I compare this situation with the neighborhood barbers changing the decoration of the shop periodically. Neither the core model of barbers’ business show much variation, nor the change in hair and beard cutting fashion require changing the decoration of the shop and even changing the scissors or knives at hand. But they do think that they have to change the decoration occasionally even if it is not directly related to the core business with the concern of keeping the user experience and satisfaction at the highest level despite being very costly for them.

Another point I would like to raise here is the interesting dichotomy between human civilization and digital transformation:

Traditional history of human civilization comes out in the form of urbanization, permanent settlement, building large and flashy buildings, infrastructures and superstructures that will survive for many years, taking root in one place -the word civilization comes from civitas i.e. city-. On the other hand cloud native transformation evokes the nomadic culture: It doesn’t matter where a piece of software works. It should be able to work here and there today or tomorrow. Be able to work on-premise private cloud today, on the public cloud X tomorrow and on the Y cloud the next day.
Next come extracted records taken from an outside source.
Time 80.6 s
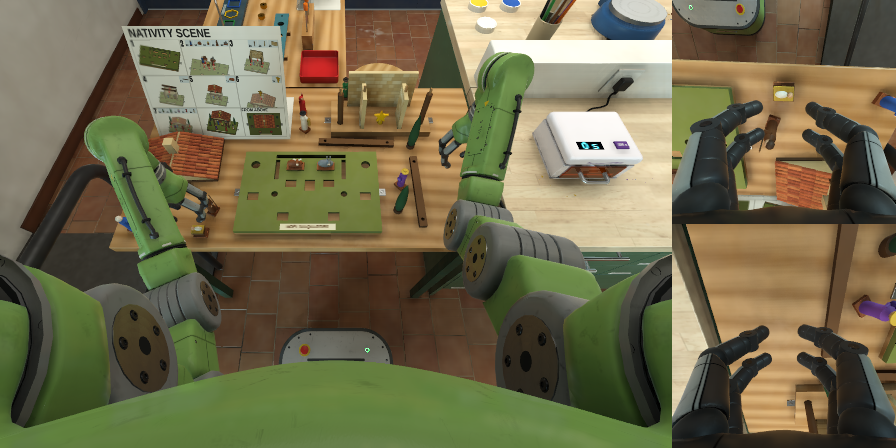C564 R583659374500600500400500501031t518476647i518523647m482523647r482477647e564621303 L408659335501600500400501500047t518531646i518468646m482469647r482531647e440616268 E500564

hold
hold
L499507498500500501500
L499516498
Systems should be like small tents or caravans that can easily be lifted and transported to a different place, as if it were a nomad camping site, rather than a gigantic high-rise buildings with enormous furnishings and decorations inside. In other words, instead of making huge systems interconnected with each other and with the infrastructure they work on through intricate and inseparable connections, we should build systems that are not dependent on any specific infrastructure, but consist of small components that contain the essential infrastructure they need and are ready to change and migrate at any time. That’s exactly what container-based microservices architecture is all about.

Being always ready for change can be made possible just by minimizing the risk of change. That can only be achieved by maximizing the level of automation at all levels:

· Keeping the whole system in an easily packable and replayable form, back and forth as required, by adopting “Infrastructure as Code” approach at the infrastructure and provisioning level,

· Building and maintaining a comprehensive regression test suite to be able to make changes and trials without fear at the application level.

In summary, rather than long-term horizontal courses intermitted by leaps at very high staircases, we should address digital transformation in the form of ascending a slight slope at a mild pace, and engraft this understanding into the corporate culture.